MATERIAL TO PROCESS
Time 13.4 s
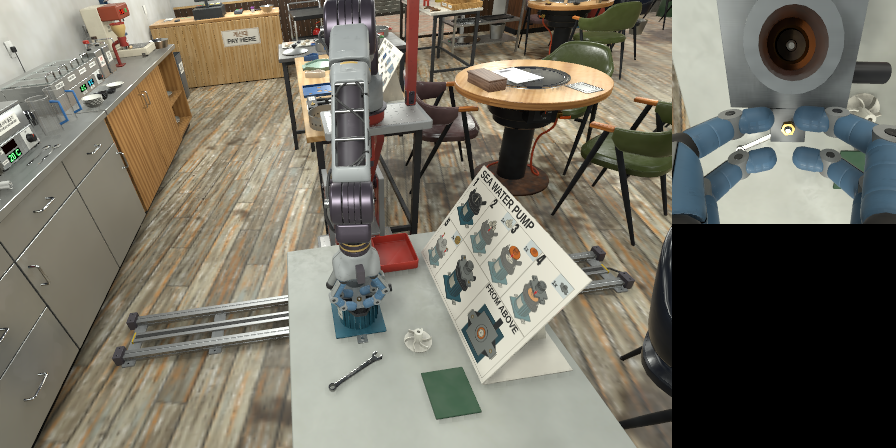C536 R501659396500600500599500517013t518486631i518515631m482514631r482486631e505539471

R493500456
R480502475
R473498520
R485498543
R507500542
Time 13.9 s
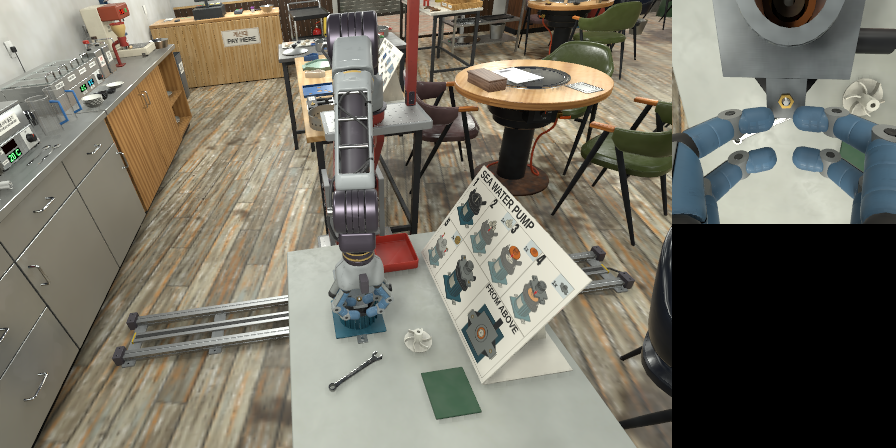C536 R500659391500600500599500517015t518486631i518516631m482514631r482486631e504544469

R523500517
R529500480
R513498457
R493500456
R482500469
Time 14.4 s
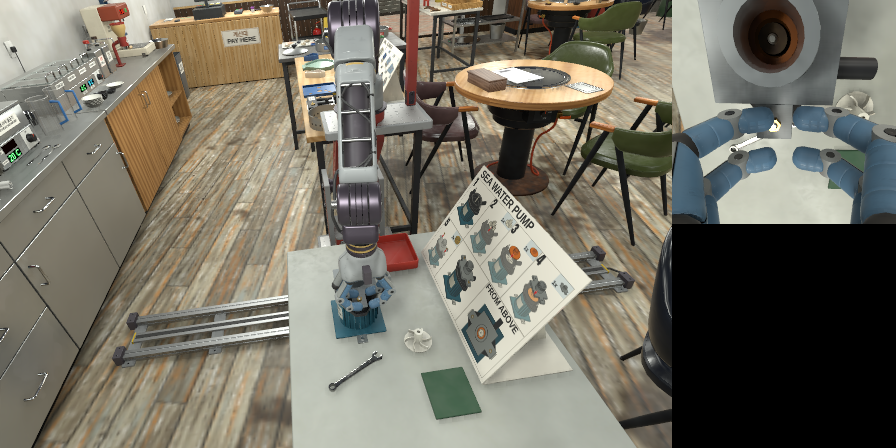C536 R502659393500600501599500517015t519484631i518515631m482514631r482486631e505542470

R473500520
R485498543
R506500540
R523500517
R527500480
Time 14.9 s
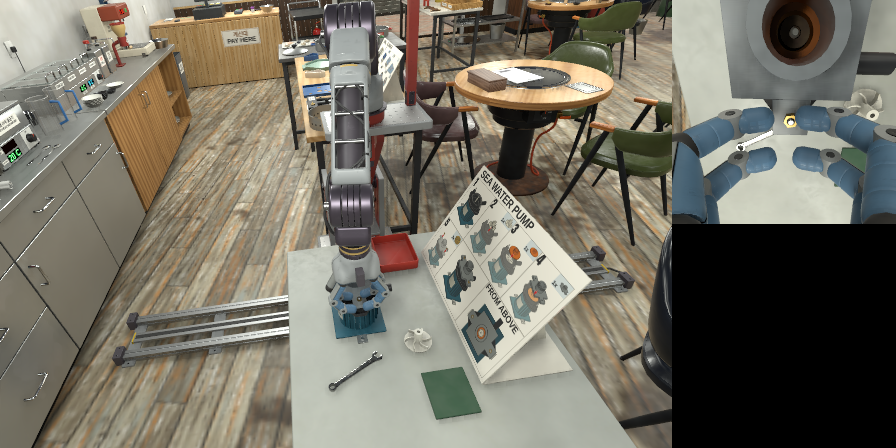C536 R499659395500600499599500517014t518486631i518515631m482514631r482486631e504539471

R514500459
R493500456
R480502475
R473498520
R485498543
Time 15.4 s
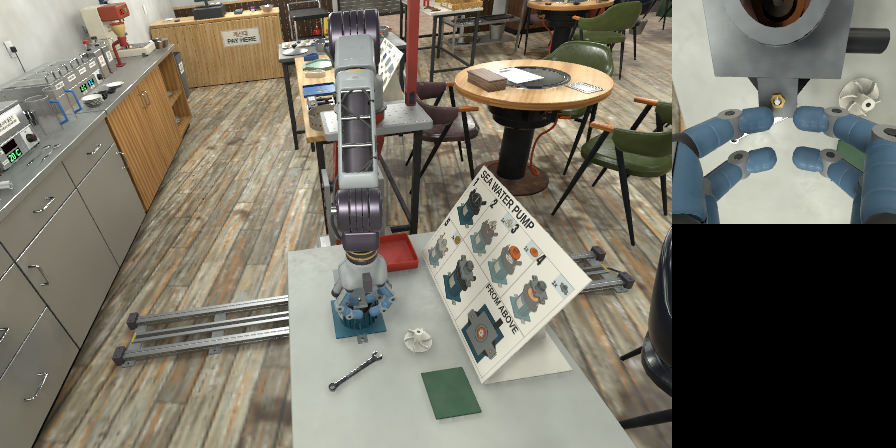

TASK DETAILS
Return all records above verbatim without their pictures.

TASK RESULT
Time 13.4 s
C536 R501659396500600500599500517013t518486631i518515631m482514631r482486631e505539471

R493500456
R480502475
R473498520
R485498543
R507500542
Time 13.9 s
C536 R500659391500600500599500517015t518486631i518516631m482514631r482486631e504544469

R523500517
R529500480
R513498457
R493500456
R482500469
Time 14.4 s
C536 R502659393500600501599500517015t519484631i518515631m482514631r482486631e505542470

R473500520
R485498543
R506500540
R523500517
R527500480
Time 14.9 s
C536 R499659395500600499599500517014t518486631i518515631m482514631r482486631e504539471

R514500459
R493500456
R480502475
R473498520
R485498543
Time 15.4 s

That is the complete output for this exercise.